President Trump is pursuing a wrong-headed, impulsive, poorly thought-out policy in his “easy to win” (his words) trade war with China. In the process, he is costing the average American family an estimated additional $1,000 this year alone in the increased costs of consumer goods. This does not count the cost to taxpayers of the $28 billion (and counting) of bailouts to adversely affected farmers.
Trump’s trade war is not only misguided; it is also misdirected. The central issue pitting the U.S. against China is not trade. Instead, it is the continuing grand theft of up to $600 billion annually (per the U.S. Trade Representative) of U.S. intellectual property (IP) — patents, trademarks, copyrights, trade secrets, etc. — that then materializes in pirated and counterfeit Chinese products, weapons systems and technology. A recent survey found that 1 in 5 U.S. companies say that they have been victims of Chinese IP theft.
Tariffs, as any casual student of 20th century American history can attest, are the worst way to proceed in a trade dispute. Trump, being ignorant of American history, has no idea of the destruction his reckless tariff policy causes.
We have anti-dumping, countervailing duty and other laws that go a long way toward effectively managing Chinese trade abuses. What we lack is any sane policy for dealing with the real issue: Chinese IP theft, a problem that goes back at least a generation.
A former client of mine, a senior official of a major trade association, traveled to China once a year in order to complain about IP theft of her member companies’ products and lobby the Chinese government to crack down on the thieves. She always came back (1) shocked by the volume of bogus products she saw, and (2) frustrated by the Chinese government’s intransigent refusal to take any action.
The Trump administration, because it either does not know about or understand the weapons it possesses, is doing nothing about this except for a lot of meaningless whining. Take, for example, the 2019 Annual Report to Congress submitted by the Office of the Intellectual Property Enforcement Coordinator, an obscure executive branch organization rendered more obscure by the Trump administration’s ill-conceived approach to China. This virtually unreadable document says it all: the administration threatens China with tariffs in hopes that they will force the world’s largest IP counterfeiter and pirate to mend its ways. It is an understatement to say that this tactic has been a predictable, monumental failure.
Instead, there is a very simple strategy that would cause China immense pain where tariffs do much less damage: Cut off China’s access to the services and benefits of the U.S. Patent and Trademark Office (PTO).
The Chinese are flooding PTO with trademark applications. Since 2013, the number of Chinese applications has increased from 4,112 to approximately 75,000 today, an almost 2,000 percent increase. At the current rate, the Commissioner of Trademarks says that by 2023, Chinese filings are expected to represent at least one-third of total U.S. trademark filings.

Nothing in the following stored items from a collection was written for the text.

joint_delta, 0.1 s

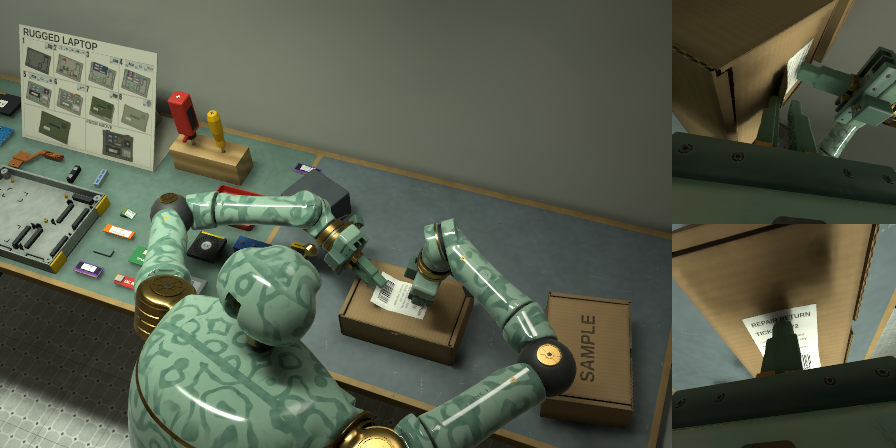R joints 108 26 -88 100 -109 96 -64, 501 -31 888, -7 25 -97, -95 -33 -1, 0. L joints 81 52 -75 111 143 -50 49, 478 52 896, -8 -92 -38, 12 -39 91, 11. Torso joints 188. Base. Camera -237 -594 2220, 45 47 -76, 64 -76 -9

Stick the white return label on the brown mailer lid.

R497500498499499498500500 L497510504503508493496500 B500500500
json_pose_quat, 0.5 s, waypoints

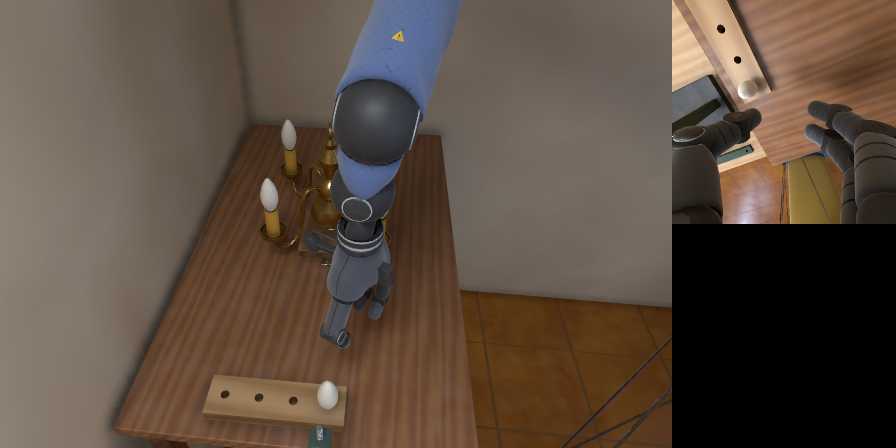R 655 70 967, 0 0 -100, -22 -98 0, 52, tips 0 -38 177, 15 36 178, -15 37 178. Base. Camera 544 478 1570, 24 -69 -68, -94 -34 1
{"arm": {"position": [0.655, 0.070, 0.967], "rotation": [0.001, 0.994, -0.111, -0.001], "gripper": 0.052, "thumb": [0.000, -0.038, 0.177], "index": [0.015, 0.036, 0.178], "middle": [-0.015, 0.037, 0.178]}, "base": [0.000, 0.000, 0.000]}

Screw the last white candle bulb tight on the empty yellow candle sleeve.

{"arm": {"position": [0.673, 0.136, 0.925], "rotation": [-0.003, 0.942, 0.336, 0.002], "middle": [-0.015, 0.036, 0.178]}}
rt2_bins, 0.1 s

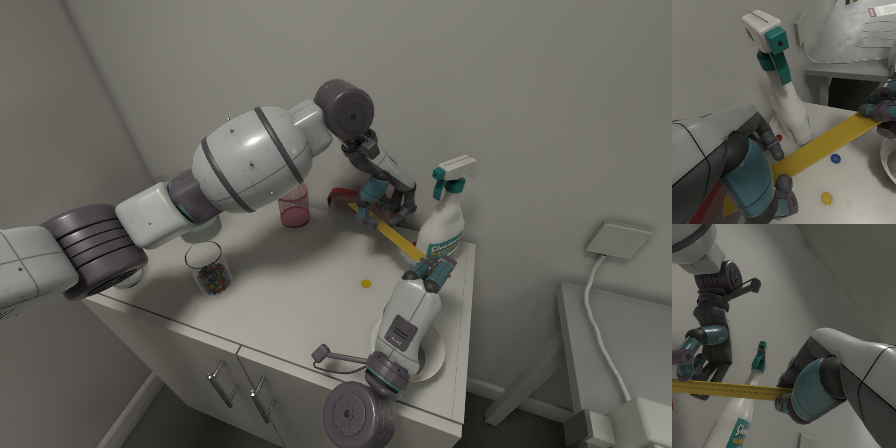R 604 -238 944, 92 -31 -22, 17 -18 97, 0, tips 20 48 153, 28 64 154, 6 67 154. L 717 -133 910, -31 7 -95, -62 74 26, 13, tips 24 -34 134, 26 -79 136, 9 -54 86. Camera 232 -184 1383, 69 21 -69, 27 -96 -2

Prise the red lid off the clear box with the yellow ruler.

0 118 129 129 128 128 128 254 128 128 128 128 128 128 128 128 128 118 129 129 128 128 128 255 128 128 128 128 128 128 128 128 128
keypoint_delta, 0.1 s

Why is China doing this? Two reasons: First, Chinese entrepreneurs are eager to enter the U.S. market, still the largest consumer market in the world. Second, by flooding PTO with filings, China delays rival U.S. entrepreneurs from getting their trademarks registered and protecting their IP. Sales of new Chinese products in the U.S. are a major contributor to the Chinese economy. Denying China the right to file for trademark protection in the U.S. would cause it considerable economic pain. Instead of hurting U.S. farmers, manufacturers and consumers by imposing tariffs on Chinese goods, foreclosing U.S. trademark protection would help the citizens and companies a President is supposedly sworn to protect.
Squeezing China this way has a much better chance of inducing Beijing to crack down on Chinese IP bandits than do tariffs.
U.S. trademark laws do not discriminate with respect to the citizenship of the applicant. Any applicant may apply for a trademark on the same basis as a U.S. citizen. If it wishes, Congress can change that law tomorrow and prohibit Chinese companies and individuals from filing for protection in the U.S.
If Congress doesn’t act, there is another way forward: PTO should consider Chinese trademark (and patent) applications only after dealing with U.S. and other countries’ filings. It does not need Congress to do this.
These actions are the most effective way to inflict real pain on China’s abuses.
Canandaigua Academy graduate Richard Hermann is a law professor, legal blogger, author of seven books and part-time resident of the Finger Lakes.